Question: Using the 25-ft tap rule, what’s the minimum size conductor to supply a 200A OCPD, if the tap is from feeder conductors protected by a 400A circuit?

The tap conductors must have an ampacity of at least the 200A rating of the OCPD they terminate into and at least one-third the rating of the OCPD protecting the feeder conductors. A 3/0 AWG conductor is rated 200A at 75°C and has an ampacity of at least 133A (one-third the rating of the 400A feeder OCPD (400A ÷ 3) [Table 310.15(B)(16)].

Fig. 5. Outside feed tap conductors must meet the criteria noted above.

The great outdoors

And just when you thought the feeder conductor fun was over, we have one more twist to talk about.
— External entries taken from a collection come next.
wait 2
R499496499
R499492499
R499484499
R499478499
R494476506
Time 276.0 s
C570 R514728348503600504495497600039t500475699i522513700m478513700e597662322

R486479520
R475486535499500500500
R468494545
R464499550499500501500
The good news is there’s no limit on how long an outside feeder-tap can be without overcurrent protection at the point it receives its supply [240.21(B)(5)] (Fig. 5). But only if:

1. The tap conductors are suitably protected from physical damage in a raceway or manner approved by the authority having jurisdiction (AHJ).
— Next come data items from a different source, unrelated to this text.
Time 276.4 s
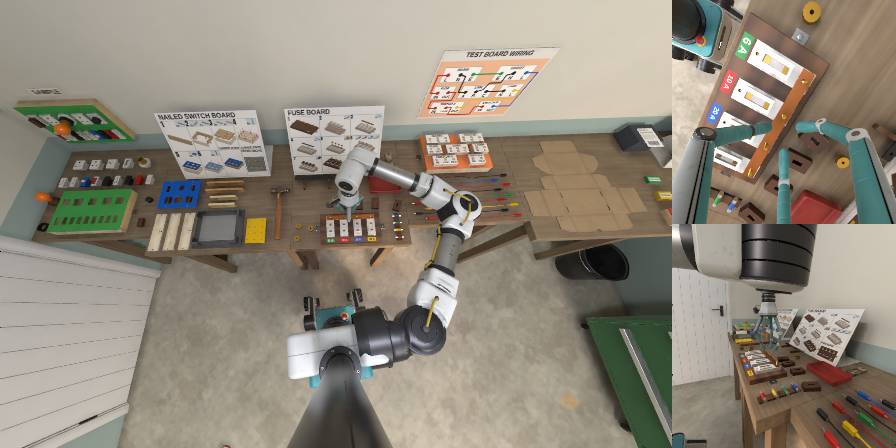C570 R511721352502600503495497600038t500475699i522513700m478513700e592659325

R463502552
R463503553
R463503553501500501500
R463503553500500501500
2. The tap conductors terminate at a single circuit breaker (or single set of fuses) that limits the load to the ampacity of the conductors.

3. The OCPD for the tap conductors is an integral part of the disconnecting means, or is located immediately adjacent to it.

4. The disconnecting means is at a readily accessible location (either outside the building), or nearest the point of entry of the conductors.

Branch vs. feeder

It can be hard to remember whether you size the OCPD first for branch circuits or for feeders. The rules differ because each type of circuit serves a different purpose, but that fact alone may not help you keep things straight.

Perhaps another way of looking at it will help. The conductors of a branch circuit must be big enough to supply the branch circuit loads. But the conductors of a feeder circuit must be big enough to serve the feeder OCPD.     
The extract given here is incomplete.